つまり、将棋の棋譜など一切見ずに、コードを書いて実行すれば結果として勝率が最大化されるパラメーターが得られるということです。ここまで抽象化されていると、これが将棋ソフトの開発をしているのか、温室栽培の野菜の収穫量を最大化しようとしているのか、わけがわからなくなりますね。😅
改良が良かったかどうかはどうやって判定するの?
optimizerによってABテストのようなことも出来ます。
Aのほうは基準ソフトに対して、1000勝500敗
Bのほうは基準ソフトに対して、1000勝490敗
だったよ、というような結果が得られます。
さて、このとき、AはBより優れていると言えるのでしょうか?95%以上の確率でAのほうが優れていると言って良いのでしょうか?
統計学に出てきそうな問題ですが、わりと難しい問題で、私はこれを計算するスクリプトを書いたのですが、積分するところ台形に近似して近似解なら得られるものの、解析的に解く方法は私にはよくわかりませんでした。
dlshogiの山岡さんによると「(解き方は自分もわからないが)自分はOrdoを使っています」とのことでした。
https://github.com/michiguel/Ordo
Ordoは、入力がpgnという形式で勝敗の結果を書いたテキストファイルです。
1000勝500敗のような勝敗情報から、このpgn形式のテキストを生成するスクリプトを作成すれば確かに実用になりそうではあります。
// 誰か、「1000勝500敗 と 1000勝490敗 に対して前者のほうが強い確率」を出力するようなPythonのスクリプトを作ってもらえると助かります。
成り駒の手駒化による価値アップは生駒(なまごま)の価値からのアップなのか?
前回、盤上の駒には、(手駒ではないことに対して)104/1024だけその価値を減ずるのが良いという話が出てきました。
しかし、馬は手駒には存在しない駒なので馬の価値と言う場合、盤上にあることが前提となっています。それに対して、歩は手駒の歩と盤上の歩との両方がありえます。
なので、PawnValue(歩の価値) = 90は、手駒の歩の価値と盤上の歩の価値を均した値だと考えられます。盤上の歩と手駒の歩で10%ぐらい価値に差があるということでしたら、盤上の歩 = 85 , 手駒の歩 = 95ぐらいでないとおかしく、盤上にあるからと言って、Pawn Valueの104/1024を減じるのは正確ではないことになります。
他には、「馬」であったとしたら、馬の価値×104/1024だけ引き算していましたが、馬は盤上にしかない駒ですから、この945は盤上にあることに対するペナルティ込みの値のはずです。なので、馬に対して、盤上にあるからと価値を減算する処理は正しくないことになります。

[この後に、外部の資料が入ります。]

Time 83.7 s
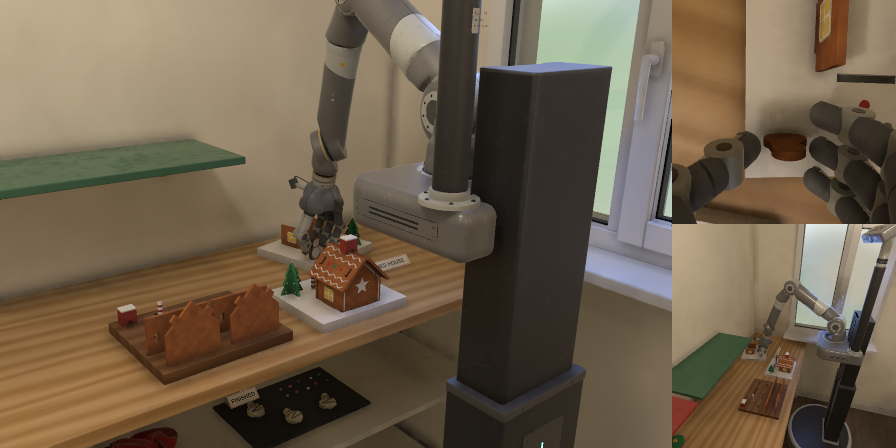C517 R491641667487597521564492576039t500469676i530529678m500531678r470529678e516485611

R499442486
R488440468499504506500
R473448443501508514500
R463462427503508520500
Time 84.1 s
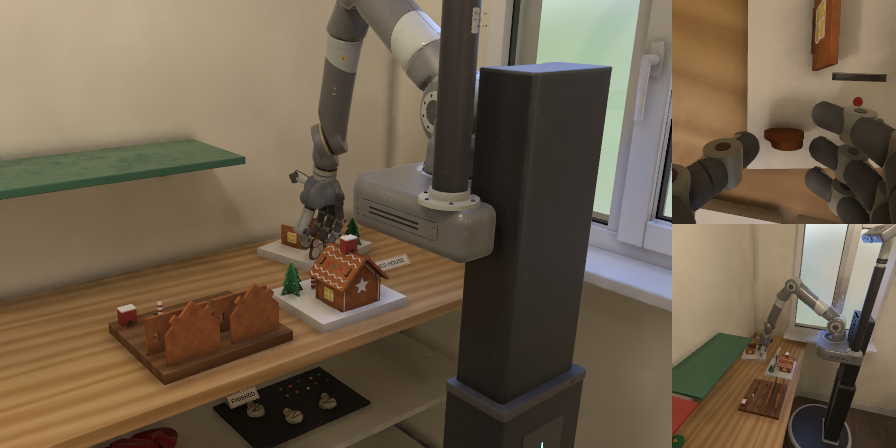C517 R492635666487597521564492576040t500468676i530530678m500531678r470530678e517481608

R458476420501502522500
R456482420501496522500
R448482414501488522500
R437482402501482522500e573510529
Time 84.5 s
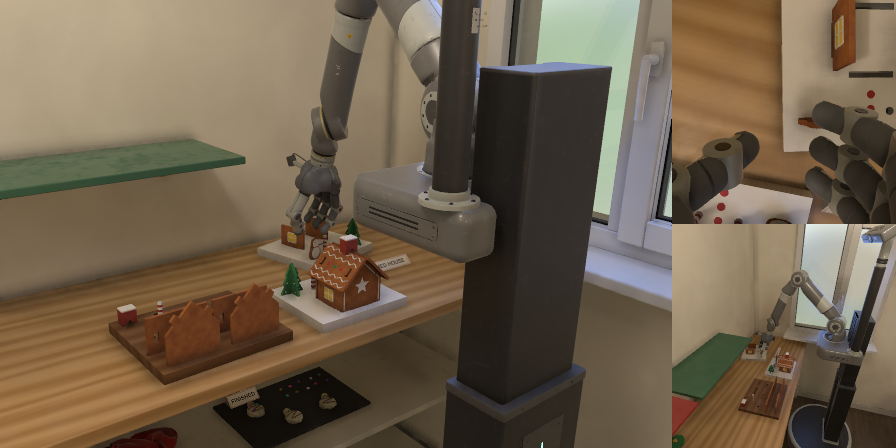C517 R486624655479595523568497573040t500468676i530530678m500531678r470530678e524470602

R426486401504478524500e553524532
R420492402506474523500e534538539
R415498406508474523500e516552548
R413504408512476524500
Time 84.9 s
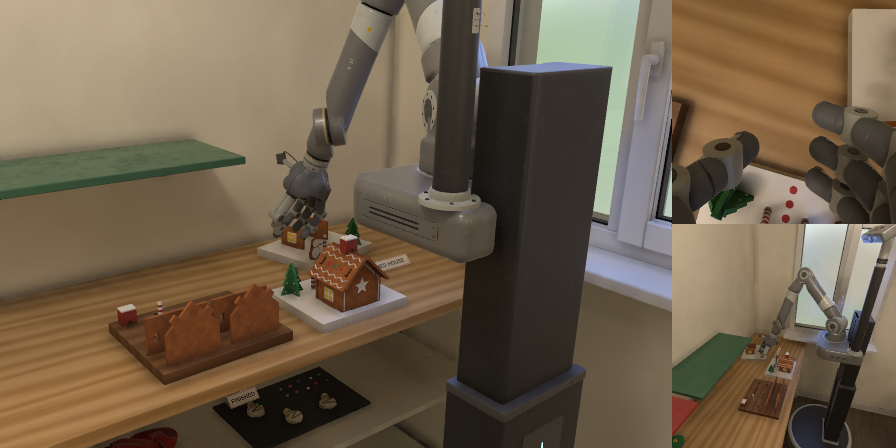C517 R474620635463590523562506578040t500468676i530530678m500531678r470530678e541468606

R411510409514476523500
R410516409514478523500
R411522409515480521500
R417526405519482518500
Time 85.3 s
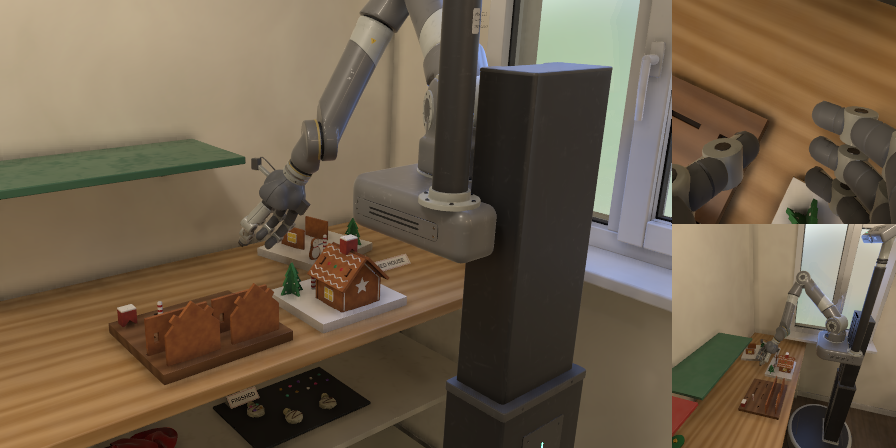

などと考えていくと夜も眠れなくなりますが、このAperyの駒割はもともと駒の価値は機械学習の時に(この値にするといまのところ最適だよ)と出てきた数値で、機械学習の進行度によっても値はころころ変わり、それほど根拠のある数値でもないので、ここをあまり深く考えても仕方ない意味もあります。
気にせず先に進みましょう!
盤上の升に発生した利きの価値について
将棋は王様を捕まえるゲームですから、王様周辺を包囲していく必要があります。包囲というのは、具体的には、相手の王様に対して、こちら側の(味方側の)利きを発生させるということです。つまりは、王様周辺の利きほど価値が高いと考えられます。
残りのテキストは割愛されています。